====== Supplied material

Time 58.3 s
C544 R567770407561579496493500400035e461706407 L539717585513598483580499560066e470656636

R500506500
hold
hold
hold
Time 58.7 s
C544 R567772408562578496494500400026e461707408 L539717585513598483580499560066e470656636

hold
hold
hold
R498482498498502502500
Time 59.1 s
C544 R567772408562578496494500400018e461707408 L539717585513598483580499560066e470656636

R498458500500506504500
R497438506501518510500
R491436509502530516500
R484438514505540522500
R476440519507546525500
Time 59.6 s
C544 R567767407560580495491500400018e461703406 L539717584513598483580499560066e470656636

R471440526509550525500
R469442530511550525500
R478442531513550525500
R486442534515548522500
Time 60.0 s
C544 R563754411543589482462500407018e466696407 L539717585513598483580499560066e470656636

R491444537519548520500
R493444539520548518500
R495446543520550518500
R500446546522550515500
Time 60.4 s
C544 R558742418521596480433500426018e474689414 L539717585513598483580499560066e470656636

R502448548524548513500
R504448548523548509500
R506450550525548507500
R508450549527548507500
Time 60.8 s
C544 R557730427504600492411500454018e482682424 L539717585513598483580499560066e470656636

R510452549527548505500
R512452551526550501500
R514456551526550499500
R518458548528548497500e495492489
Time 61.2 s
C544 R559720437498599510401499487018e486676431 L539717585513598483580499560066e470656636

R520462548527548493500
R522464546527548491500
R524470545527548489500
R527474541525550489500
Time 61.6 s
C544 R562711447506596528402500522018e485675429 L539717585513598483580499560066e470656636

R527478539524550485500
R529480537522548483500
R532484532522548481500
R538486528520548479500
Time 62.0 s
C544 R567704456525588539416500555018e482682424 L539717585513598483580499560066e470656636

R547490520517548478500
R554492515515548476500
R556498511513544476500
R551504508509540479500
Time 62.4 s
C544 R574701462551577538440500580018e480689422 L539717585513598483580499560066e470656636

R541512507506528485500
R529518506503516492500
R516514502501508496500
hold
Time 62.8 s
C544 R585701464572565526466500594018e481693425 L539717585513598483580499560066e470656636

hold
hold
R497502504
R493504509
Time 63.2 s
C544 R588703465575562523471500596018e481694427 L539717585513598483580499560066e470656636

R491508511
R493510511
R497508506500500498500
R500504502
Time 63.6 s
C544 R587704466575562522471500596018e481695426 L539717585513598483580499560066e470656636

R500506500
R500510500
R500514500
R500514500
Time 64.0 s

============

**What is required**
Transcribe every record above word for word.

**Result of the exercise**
Time 58.3 s
C544 R567770407561579496493500400035e461706407 L539717585513598483580499560066e470656636

R500506500
hold
hold
hold
Time 58.7 s
C544 R567772408562578496494500400026e461707408 L539717585513598483580499560066e470656636

hold
hold
hold
R498482498498502502500
Time 59.1 s
C544 R567772408562578496494500400018e461707408 L539717585513598483580499560066e470656636

R498458500500506504500
R497438506501518510500
R491436509502530516500
R484438514505540522500
R476440519507546525500
Time 59.6 s
C544 R567767407560580495491500400018e461703406 L539717584513598483580499560066e470656636

R471440526509550525500
R469442530511550525500
R478442531513550525500
R486442534515548522500
Time 60.0 s
C544 R563754411543589482462500407018e466696407 L539717585513598483580499560066e470656636

R491444537519548520500
R493444539520548518500
R495446543520550518500
R500446546522550515500
Time 60.4 s
C544 R558742418521596480433500426018e474689414 L539717585513598483580499560066e470656636

R502448548524548513500
R504448548523548509500
R506450550525548507500
R508450549527548507500
Time 60.8 s
C544 R557730427504600492411500454018e482682424 L539717585513598483580499560066e470656636

R510452549527548505500
R512452551526550501500
R514456551526550499500
R518458548528548497500e495492489
Time 61.2 s
C544 R559720437498599510401499487018e486676431 L539717585513598483580499560066e470656636

R520462548527548493500
R522464546527548491500
R524470545527548489500
R527474541525550489500
Time 61.6 s
C544 R562711447506596528402500522018e485675429 L539717585513598483580499560066e470656636

R527478539524550485500
R529480537522548483500
R532484532522548481500
R538486528520548479500
Time 62.0 s
C544 R567704456525588539416500555018e482682424 L539717585513598483580499560066e470656636

R547490520517548478500
R554492515515548476500
R556498511513544476500
R551504508509540479500
Time 62.4 s
C544 R574701462551577538440500580018e480689422 L539717585513598483580499560066e470656636

R541512507506528485500
R529518506503516492500
R516514502501508496500
hold
Time 62.8 s
C544 R585701464572565526466500594018e481693425 L539717585513598483580499560066e470656636

hold
hold
R497502504
R493504509
Time 63.2 s
C544 R588703465575562523471500596018e481694427 L539717585513598483580499560066e470656636

R491508511
R493510511
R497508506500500498500
R500504502
Time 63.6 s
C544 R587704466575562522471500596018e481695426 L539717585513598483580499560066e470656636

R500506500
R500510500
R500514500
R500514500
Time 64.0 s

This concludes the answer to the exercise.